|
Quotes & Info
|
| AM > SEC Filings for AM > Form 8-K on 6-Oct-2009 | All Recent SEC Filings |
6-Oct-2009
Regulation FD Disclosure
On October 2, 2009, Erwin Weiss, Senior Vice President, Enterprise Resource Planning, of American Greetings Corporation ("American Greetings") adopted a pre-arranged, non-discretionary stock trading plan with respect to (1) the sale of certain shares owned by Mr. Weiss, (2) the exercise of options to purchase American Greetings Class A common shares previously granted to him and (3) the sale of Class A common shares acquired upon exercise of such options. The trading plan was adopted in accordance with Rule 10b5-1 ("Rule 10b5-1") under the Securities Exchange Act of 1934, as amended (the "Exchange Act"), and American Greetings' policies governing stock transactions by directors, executive officers and other employees. Rule 10b5-1 allows corporate insiders to establish prearranged stock trading plans when they are not in possession of material non-public information.
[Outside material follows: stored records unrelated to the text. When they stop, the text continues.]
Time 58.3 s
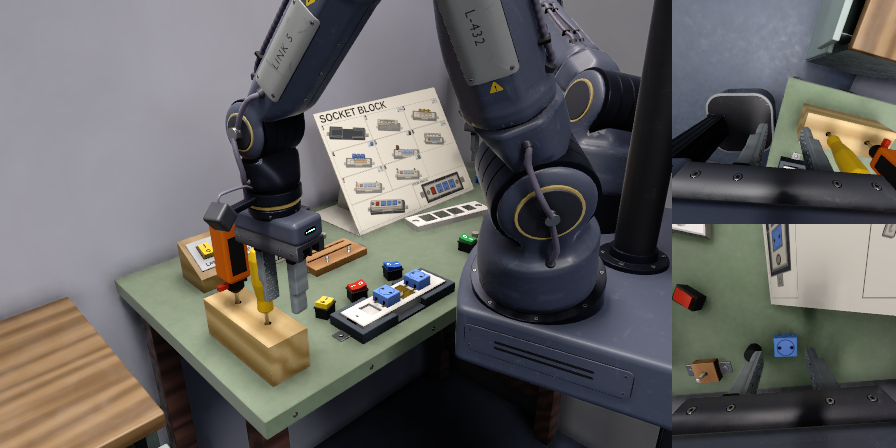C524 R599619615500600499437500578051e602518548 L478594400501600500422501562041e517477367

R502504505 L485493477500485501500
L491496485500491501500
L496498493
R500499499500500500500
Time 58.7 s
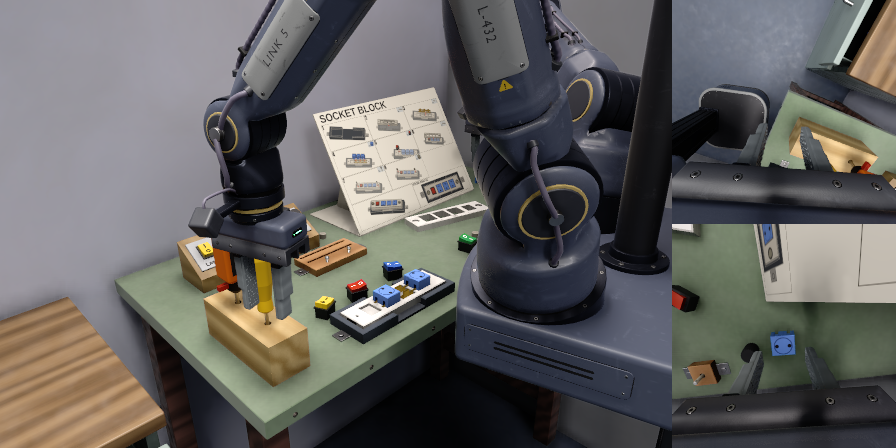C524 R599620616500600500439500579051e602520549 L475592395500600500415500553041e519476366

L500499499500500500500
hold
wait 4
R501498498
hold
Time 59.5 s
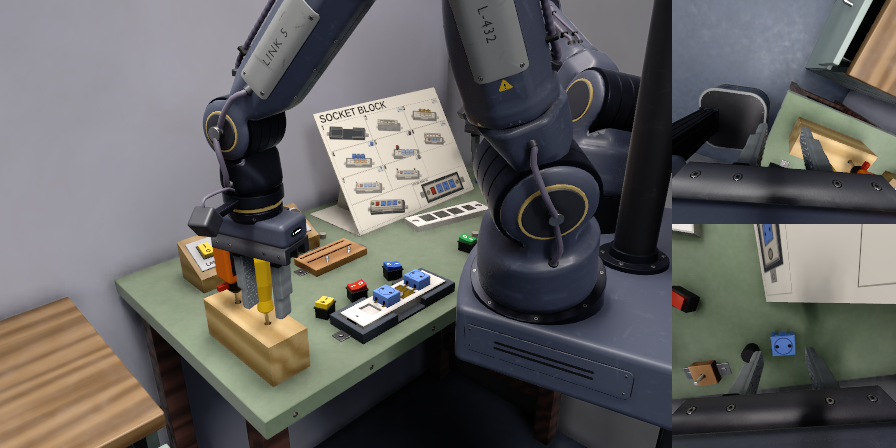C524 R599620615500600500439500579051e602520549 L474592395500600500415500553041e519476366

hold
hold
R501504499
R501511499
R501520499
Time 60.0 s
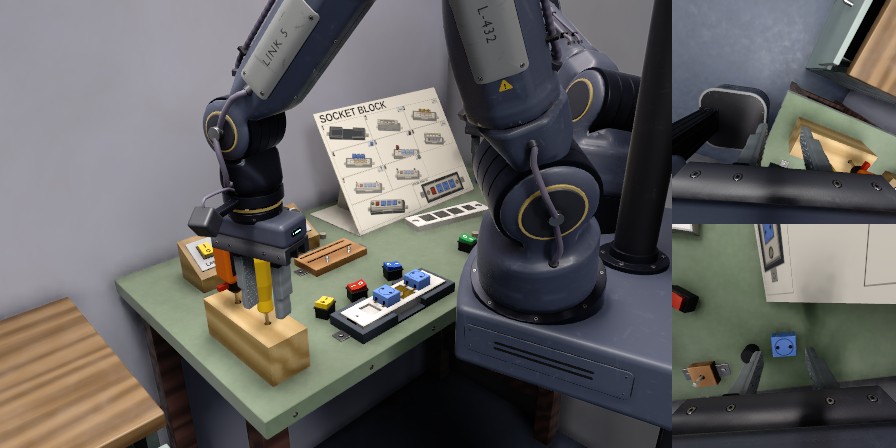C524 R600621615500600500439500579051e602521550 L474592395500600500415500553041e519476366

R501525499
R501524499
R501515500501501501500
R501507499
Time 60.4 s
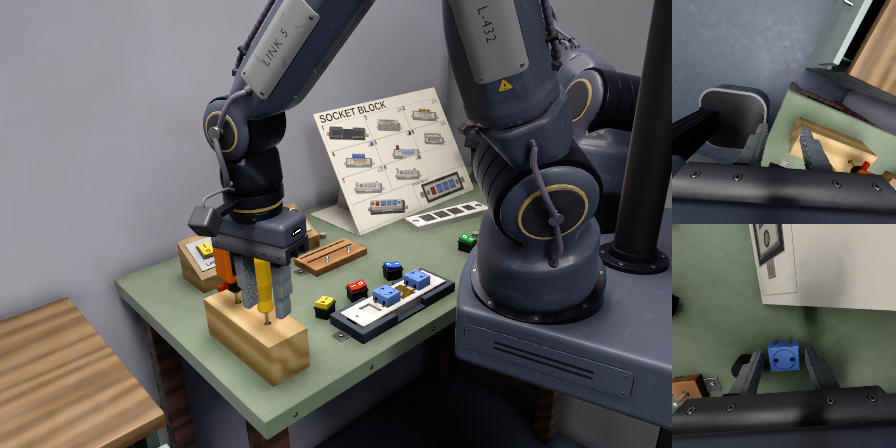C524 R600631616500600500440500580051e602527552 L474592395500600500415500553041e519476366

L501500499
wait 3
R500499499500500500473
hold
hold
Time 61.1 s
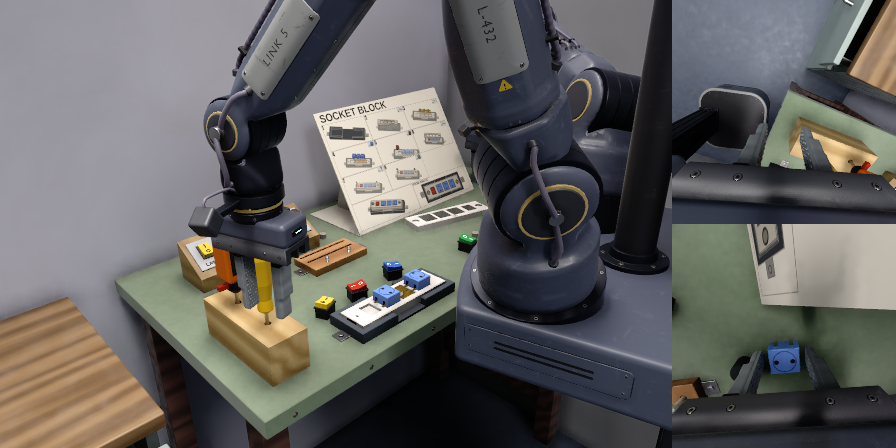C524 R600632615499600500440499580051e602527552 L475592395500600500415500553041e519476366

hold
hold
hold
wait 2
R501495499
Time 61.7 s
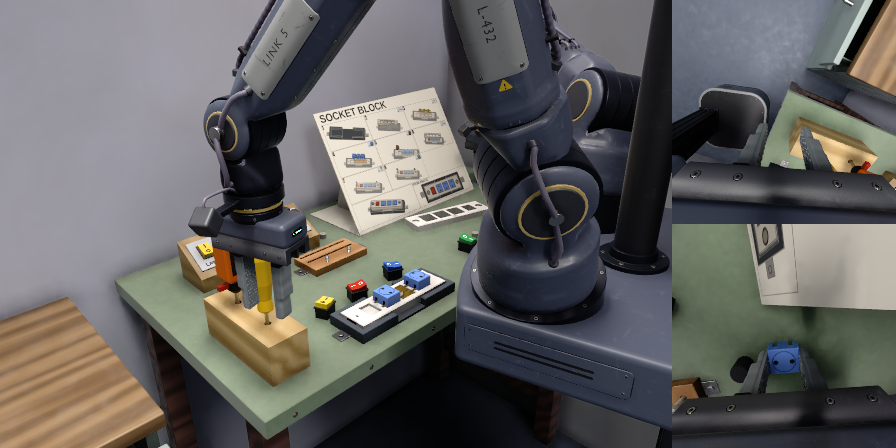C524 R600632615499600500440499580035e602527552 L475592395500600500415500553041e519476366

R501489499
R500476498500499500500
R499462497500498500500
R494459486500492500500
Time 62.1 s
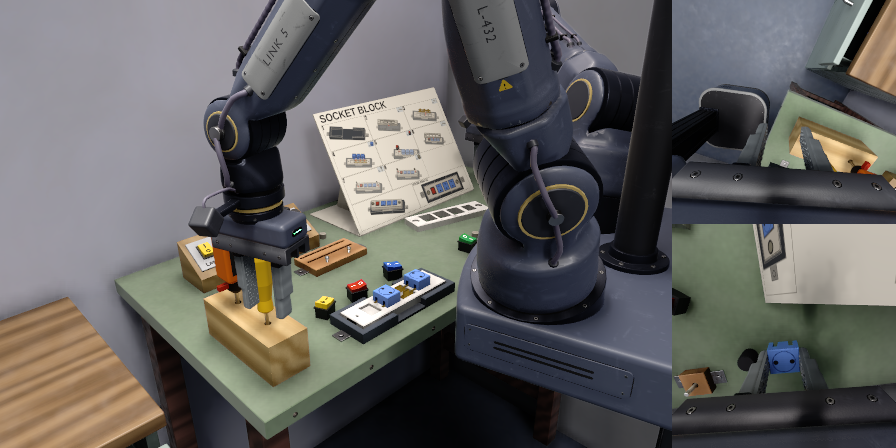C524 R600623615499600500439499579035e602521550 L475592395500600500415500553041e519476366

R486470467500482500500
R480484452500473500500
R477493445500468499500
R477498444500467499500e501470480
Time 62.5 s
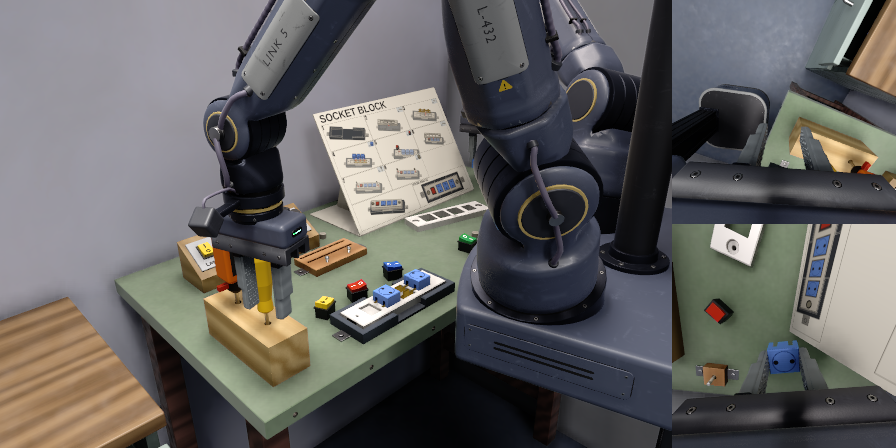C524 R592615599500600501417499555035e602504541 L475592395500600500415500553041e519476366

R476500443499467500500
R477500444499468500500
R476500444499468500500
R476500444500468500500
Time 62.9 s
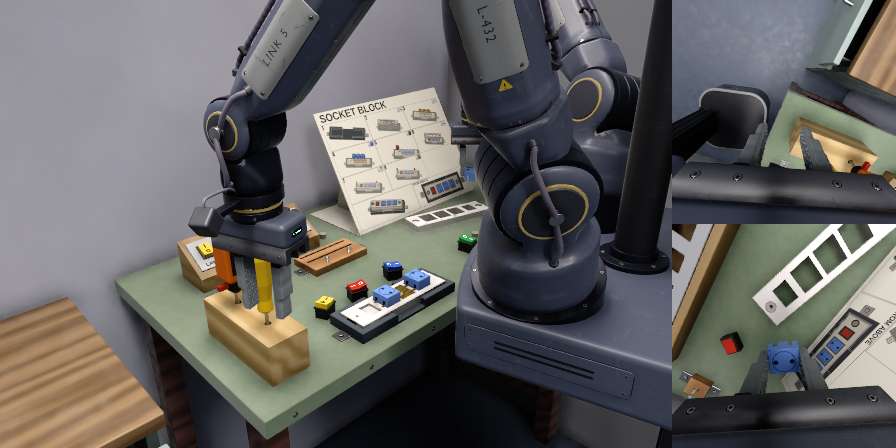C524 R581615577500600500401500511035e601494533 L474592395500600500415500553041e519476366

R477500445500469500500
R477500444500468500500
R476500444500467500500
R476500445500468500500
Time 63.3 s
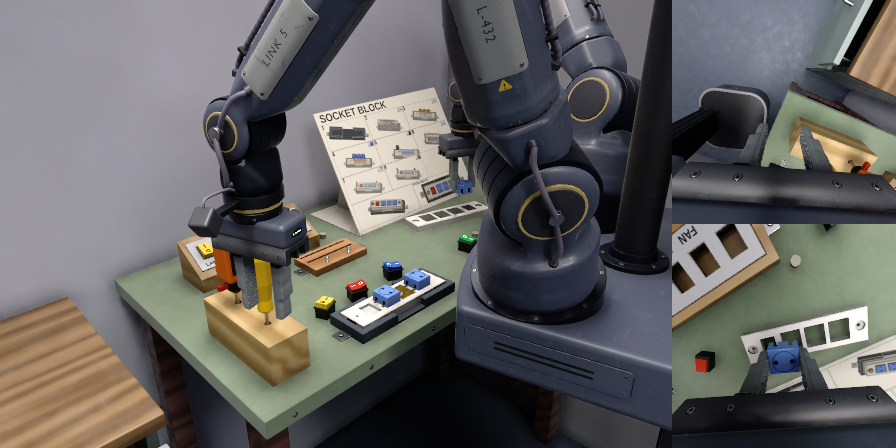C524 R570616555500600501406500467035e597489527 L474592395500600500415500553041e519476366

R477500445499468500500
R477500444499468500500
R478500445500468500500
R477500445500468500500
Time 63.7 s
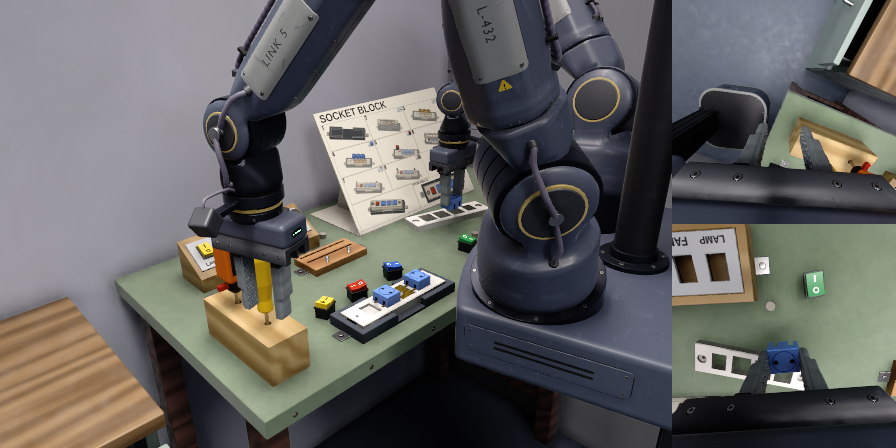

Commencing on October 6, 2009, and ending on October 6, 2012, Mr. Weiss's Rule 10b5-1 trading plan provides for the sale of 17,000 Class A common shares and the periodic exercises of options to purchase up to 152,000 Class A common shares and the subsequent sale of the acquired shares on the open market at prevailing market prices, in each case subject to minimum price thresholds. Mr. Weiss's Rule 10b5-1 trading plan is subject to specified limitations, including early termination or suspension upon the occurrence of certain events.
Transactions made under the Rule 10b5-1 trading plan will be reported to the Securities and Exchange Commission in accordance with applicable securities laws, rules and regulations. Except as may be required by law, American Greetings does not undertake to report stock trading plans by other American Greetings officers or directors, or to report modifications or termination of any publicly-announced plan, including the plan of Mr. Erwin Weiss.
The information in this Item 7.01 of this Current Report on Form 8-K is being
furnished under Item 7.01 and shall not be deemed "filed" for purposes of
Section 18 of the Exchange Act, or otherwise subject to the liability of such
section, or incorporated by reference in any filing under the Securities Act of
1933, as amended, or the Exchange Act, except as shall be expressly set forth by
specific reference in such a filing.